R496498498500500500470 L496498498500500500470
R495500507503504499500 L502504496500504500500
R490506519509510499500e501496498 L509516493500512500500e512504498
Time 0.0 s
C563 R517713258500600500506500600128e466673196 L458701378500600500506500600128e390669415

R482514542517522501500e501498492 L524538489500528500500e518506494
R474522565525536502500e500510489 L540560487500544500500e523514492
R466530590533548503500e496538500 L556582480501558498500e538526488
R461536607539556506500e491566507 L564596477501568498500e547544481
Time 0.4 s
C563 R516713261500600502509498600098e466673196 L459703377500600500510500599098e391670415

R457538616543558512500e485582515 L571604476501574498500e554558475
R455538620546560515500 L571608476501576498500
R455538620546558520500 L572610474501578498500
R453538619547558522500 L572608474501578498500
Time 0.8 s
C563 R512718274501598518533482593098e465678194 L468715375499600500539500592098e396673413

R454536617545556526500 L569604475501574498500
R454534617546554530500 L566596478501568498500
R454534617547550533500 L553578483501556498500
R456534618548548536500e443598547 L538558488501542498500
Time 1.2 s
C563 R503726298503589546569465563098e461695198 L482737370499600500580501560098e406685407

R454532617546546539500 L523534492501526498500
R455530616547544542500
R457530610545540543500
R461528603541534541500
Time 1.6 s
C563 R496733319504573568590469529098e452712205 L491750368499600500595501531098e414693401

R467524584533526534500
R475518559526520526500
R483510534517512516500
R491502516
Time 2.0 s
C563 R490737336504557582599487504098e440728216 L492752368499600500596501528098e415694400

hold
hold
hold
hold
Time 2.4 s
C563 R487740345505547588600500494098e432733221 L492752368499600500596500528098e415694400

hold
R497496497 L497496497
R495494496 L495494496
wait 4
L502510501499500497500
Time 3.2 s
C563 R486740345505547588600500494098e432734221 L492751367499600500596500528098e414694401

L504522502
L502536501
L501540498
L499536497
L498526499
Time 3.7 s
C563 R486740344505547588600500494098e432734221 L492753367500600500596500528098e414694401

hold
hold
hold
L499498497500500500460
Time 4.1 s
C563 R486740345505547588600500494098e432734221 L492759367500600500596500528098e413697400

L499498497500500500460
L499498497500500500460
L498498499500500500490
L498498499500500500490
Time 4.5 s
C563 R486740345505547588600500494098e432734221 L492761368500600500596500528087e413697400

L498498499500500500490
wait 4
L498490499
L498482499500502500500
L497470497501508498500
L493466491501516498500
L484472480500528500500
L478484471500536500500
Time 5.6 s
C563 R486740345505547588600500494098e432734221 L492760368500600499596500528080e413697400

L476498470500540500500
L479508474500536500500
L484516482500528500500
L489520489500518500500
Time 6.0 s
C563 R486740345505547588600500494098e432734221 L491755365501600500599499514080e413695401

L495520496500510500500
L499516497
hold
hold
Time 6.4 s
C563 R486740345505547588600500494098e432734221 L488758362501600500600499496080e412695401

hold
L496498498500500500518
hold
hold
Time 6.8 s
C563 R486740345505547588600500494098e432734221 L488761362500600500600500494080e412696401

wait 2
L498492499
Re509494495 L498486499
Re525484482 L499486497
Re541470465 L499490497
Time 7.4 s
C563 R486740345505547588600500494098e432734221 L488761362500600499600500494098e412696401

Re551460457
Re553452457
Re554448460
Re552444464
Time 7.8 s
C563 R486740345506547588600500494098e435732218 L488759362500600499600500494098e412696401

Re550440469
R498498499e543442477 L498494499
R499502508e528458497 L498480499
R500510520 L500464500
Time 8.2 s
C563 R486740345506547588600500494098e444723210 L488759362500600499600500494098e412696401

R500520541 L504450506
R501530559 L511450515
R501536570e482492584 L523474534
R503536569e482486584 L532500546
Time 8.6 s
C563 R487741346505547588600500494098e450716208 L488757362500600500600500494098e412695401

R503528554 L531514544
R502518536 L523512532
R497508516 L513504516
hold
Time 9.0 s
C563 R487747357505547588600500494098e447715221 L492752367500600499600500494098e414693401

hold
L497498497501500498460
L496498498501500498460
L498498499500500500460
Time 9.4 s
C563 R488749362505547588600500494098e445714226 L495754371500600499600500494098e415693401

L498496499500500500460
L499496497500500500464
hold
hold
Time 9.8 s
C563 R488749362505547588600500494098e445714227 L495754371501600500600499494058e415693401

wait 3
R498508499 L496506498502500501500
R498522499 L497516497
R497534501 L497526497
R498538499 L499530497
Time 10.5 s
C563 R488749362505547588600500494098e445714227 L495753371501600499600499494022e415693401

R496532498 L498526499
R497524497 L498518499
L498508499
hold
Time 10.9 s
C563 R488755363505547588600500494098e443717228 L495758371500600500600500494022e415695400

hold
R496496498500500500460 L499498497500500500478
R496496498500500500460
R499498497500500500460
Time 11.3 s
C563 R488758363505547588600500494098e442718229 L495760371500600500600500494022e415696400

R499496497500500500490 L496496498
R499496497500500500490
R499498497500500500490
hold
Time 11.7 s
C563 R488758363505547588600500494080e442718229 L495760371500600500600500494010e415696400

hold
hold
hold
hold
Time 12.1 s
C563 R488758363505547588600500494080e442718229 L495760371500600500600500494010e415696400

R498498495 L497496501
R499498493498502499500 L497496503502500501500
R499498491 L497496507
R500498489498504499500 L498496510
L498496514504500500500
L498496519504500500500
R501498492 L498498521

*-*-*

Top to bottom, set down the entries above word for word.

R496498498500500500470 L496498498500500500470
R495500507503504499500 L502504496500504500500
R490506519509510499500e501496498 L509516493500512500500e512504498
Time 0.0 s
C563 R517713258500600500506500600128e466673196 L458701378500600500506500600128e390669415

R482514542517522501500e501498492 L524538489500528500500e518506494
R474522565525536502500e500510489 L540560487500544500500e523514492
R466530590533548503500e496538500 L556582480501558498500e538526488
R461536607539556506500e491566507 L564596477501568498500e547544481
Time 0.4 s
C563 R516713261500600502509498600098e466673196 L459703377500600500510500599098e391670415

R457538616543558512500e485582515 L571604476501574498500e554558475
R455538620546560515500 L571608476501576498500
R455538620546558520500 L572610474501578498500
R453538619547558522500 L572608474501578498500
Time 0.8 s
C563 R512718274501598518533482593098e465678194 L468715375499600500539500592098e396673413

R454536617545556526500 L569604475501574498500
R454534617546554530500 L566596478501568498500
R454534617547550533500 L553578483501556498500
R456534618548548536500e443598547 L538558488501542498500
Time 1.2 s
C563 R503726298503589546569465563098e461695198 L482737370499600500580501560098e406685407

R454532617546546539500 L523534492501526498500
R455530616547544542500
R457530610545540543500
R461528603541534541500
Time 1.6 s
C563 R496733319504573568590469529098e452712205 L491750368499600500595501531098e414693401

R467524584533526534500
R475518559526520526500
R483510534517512516500
R491502516
Time 2.0 s
C563 R490737336504557582599487504098e440728216 L492752368499600500596501528098e415694400

hold
hold
hold
hold
Time 2.4 s
C563 R487740345505547588600500494098e432733221 L492752368499600500596500528098e415694400

hold
R497496497 L497496497
R495494496 L495494496
wait 4
L502510501499500497500
Time 3.2 s
C563 R486740345505547588600500494098e432734221 L492751367499600500596500528098e414694401

L504522502
L502536501
L501540498
L499536497
L498526499
Time 3.7 s
C563 R486740344505547588600500494098e432734221 L492753367500600500596500528098e414694401

hold
hold
hold
L499498497500500500460
Time 4.1 s
C563 R486740345505547588600500494098e432734221 L492759367500600500596500528098e413697400

L499498497500500500460
L499498497500500500460
L498498499500500500490
L498498499500500500490
Time 4.5 s
C563 R486740345505547588600500494098e432734221 L492761368500600500596500528087e413697400

L498498499500500500490
wait 4
L498490499
L498482499500502500500
L497470497501508498500
L493466491501516498500
L484472480500528500500
L478484471500536500500
Time 5.6 s
C563 R486740345505547588600500494098e432734221 L492760368500600499596500528080e413697400

L476498470500540500500
L479508474500536500500
L484516482500528500500
L489520489500518500500
Time 6.0 s
C563 R486740345505547588600500494098e432734221 L491755365501600500599499514080e413695401

L495520496500510500500
L499516497
hold
hold
Time 6.4 s
C563 R486740345505547588600500494098e432734221 L488758362501600500600499496080e412695401

hold
L496498498500500500518
hold
hold
Time 6.8 s
C563 R486740345505547588600500494098e432734221 L488761362500600500600500494080e412696401

wait 2
L498492499
Re509494495 L498486499
Re525484482 L499486497
Re541470465 L499490497
Time 7.4 s
C563 R486740345505547588600500494098e432734221 L488761362500600499600500494098e412696401

Re551460457
Re553452457
Re554448460
Re552444464
Time 7.8 s
C563 R486740345506547588600500494098e435732218 L488759362500600499600500494098e412696401

Re550440469
R498498499e543442477 L498494499
R499502508e528458497 L498480499
R500510520 L500464500
Time 8.2 s
C563 R486740345506547588600500494098e444723210 L488759362500600499600500494098e412696401

R500520541 L504450506
R501530559 L511450515
R501536570e482492584 L523474534
R503536569e482486584 L532500546
Time 8.6 s
C563 R487741346505547588600500494098e450716208 L488757362500600500600500494098e412695401

R503528554 L531514544
R502518536 L523512532
R497508516 L513504516
hold
Time 9.0 s
C563 R487747357505547588600500494098e447715221 L492752367500600499600500494098e414693401

hold
L497498497501500498460
L496498498501500498460
L498498499500500500460
Time 9.4 s
C563 R488749362505547588600500494098e445714226 L495754371500600499600500494098e415693401

L498496499500500500460
L499496497500500500464
hold
hold
Time 9.8 s
C563 R488749362505547588600500494098e445714227 L495754371501600500600499494058e415693401

wait 3
R498508499 L496506498502500501500
R498522499 L497516497
R497534501 L497526497
R498538499 L499530497
Time 10.5 s
C563 R488749362505547588600500494098e445714227 L495753371501600499600499494022e415693401

R496532498 L498526499
R497524497 L498518499
L498508499
hold
Time 10.9 s
C563 R488755363505547588600500494098e443717228 L495758371500600500600500494022e415695400

hold
R496496498500500500460 L499498497500500500478
R496496498500500500460
R499498497500500500460
Time 11.3 s
C563 R488758363505547588600500494098e442718229 L495760371500600500600500494022e415696400

R499496497500500500490 L496496498
R499496497500500500490
R499498497500500500490
hold
Time 11.7 s
C563 R488758363505547588600500494080e442718229 L495760371500600500600500494010e415696400

hold
hold
hold
hold
Time 12.1 s
C563 R488758363505547588600500494080e442718229 L495760371500600500600500494010e415696400

R498498495 L497496501
R499498493498502499500 L497496503502500501500
R499498491 L497496507
R500498489498504499500 L498496510
L498496514504500500500
L498496519504500500500
R501498492 L498498521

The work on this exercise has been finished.